Once it has erupted in magnificence, even after it has splashed on bystanders and returned like the ocean tide to its giver, there will be no lack. Because it will settle deeply.

Beauty doesn’t fade. It deepens. And if the sorrows of life that etch and wound and change us end up revealing the treasure within, then there is actually hope!

*And everybody’s beautiful in their own way.
Under God’s heaven, the world’s gonna find the way.

 *Lyrics: Everything is Beautiful by Ray Stevens (Ray Stevens and Jake Hess both won Grammy Awards singing it)

“Live your life and forget your age.”

“Live your life and forget your age.”  -Norman Vincent Peale

This is what women do: they criticize their looks and age and weight and everything about themselves all.the.time.  Don’t ask me how I know.

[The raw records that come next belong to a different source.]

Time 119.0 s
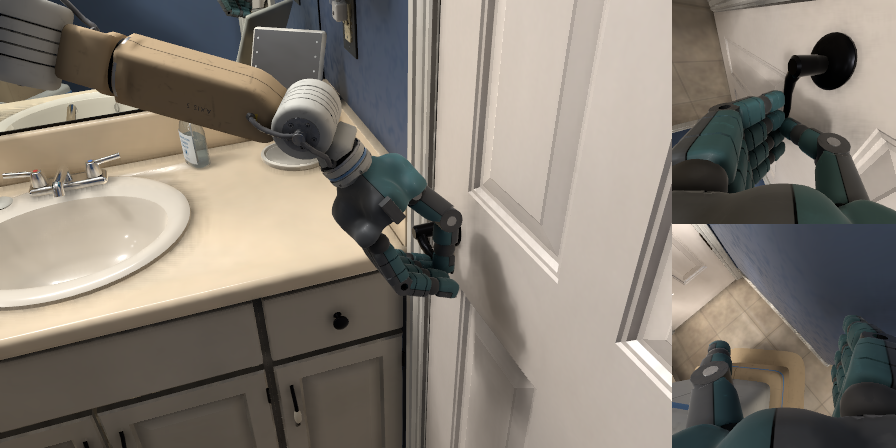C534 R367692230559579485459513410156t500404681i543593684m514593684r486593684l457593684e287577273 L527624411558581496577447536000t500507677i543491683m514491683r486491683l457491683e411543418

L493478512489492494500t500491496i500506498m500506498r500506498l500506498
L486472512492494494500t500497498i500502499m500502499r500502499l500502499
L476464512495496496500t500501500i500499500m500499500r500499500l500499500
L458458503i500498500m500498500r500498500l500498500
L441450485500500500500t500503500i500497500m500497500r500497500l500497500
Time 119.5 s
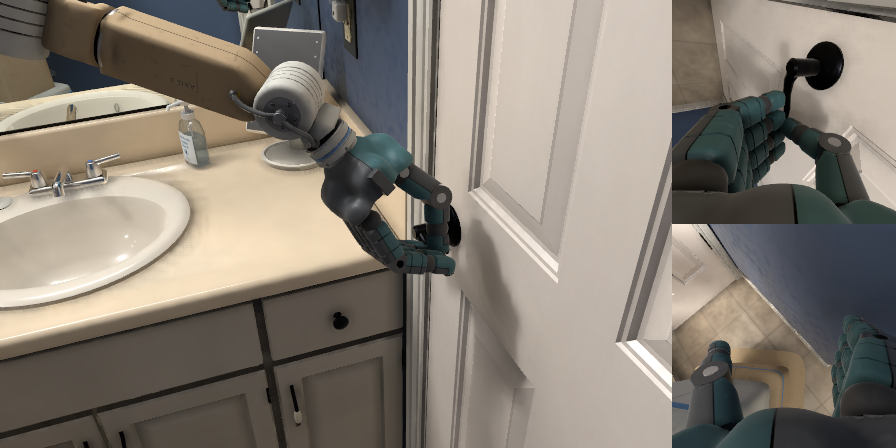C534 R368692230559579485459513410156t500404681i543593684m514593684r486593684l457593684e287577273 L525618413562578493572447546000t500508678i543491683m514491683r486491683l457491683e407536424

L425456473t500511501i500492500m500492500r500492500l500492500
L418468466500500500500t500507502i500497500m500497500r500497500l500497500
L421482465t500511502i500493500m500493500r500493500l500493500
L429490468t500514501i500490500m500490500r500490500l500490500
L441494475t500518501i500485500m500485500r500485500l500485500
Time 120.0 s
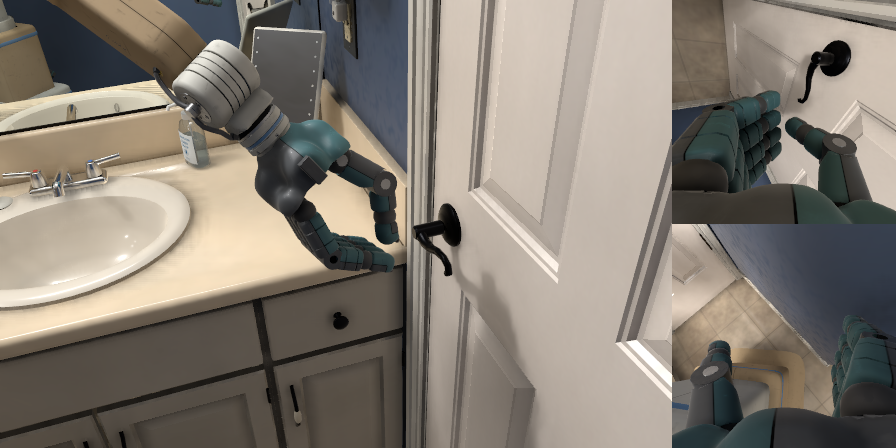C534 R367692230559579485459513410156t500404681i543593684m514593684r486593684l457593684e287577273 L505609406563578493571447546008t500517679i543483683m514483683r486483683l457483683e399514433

When I first saw this huge image pop up in a sneak-preview of the wedding photos, I thought, “Well there are the bags under my eyes.  I was still in my sweats.  I didn’t have my mascara on” and etc.  Dumb.  I know.  Very vain.

My mom saw it and said to me “Who is that old woman with all those wrinkles?”  She is 73 and has yet to recognize her loveliness.  Tredessa had already told me that she loved the intensity of the lines on her grandma’s face, the clearness of her features.

And all I could think in response to my mom was, “I so want to be like that woman.”  I love her!  I love her vivaciousness and love for life and picture-taking and horses and her family and her encouraging ways and deep-felt love for people and the belief in the best of them all.   And if the lines on her face were a type of braille, they would read of her unwavering belief in me and love no matter what since the day I was born – even before.

We attack ourselves.  We speak badly of ourselves.  We wouldn’t let first-graders talk about each other the way we talk about ourselves.  Stupid. Waste. of. Time.

Me and my mamala…

me and the momma

I have her nose.  I have her blue eyes.  I even have two, deep, furrowed  lines between my brows exactly like hers.  And I wanna be just like her when I grow up.  I do.  She is the most beautiful to me.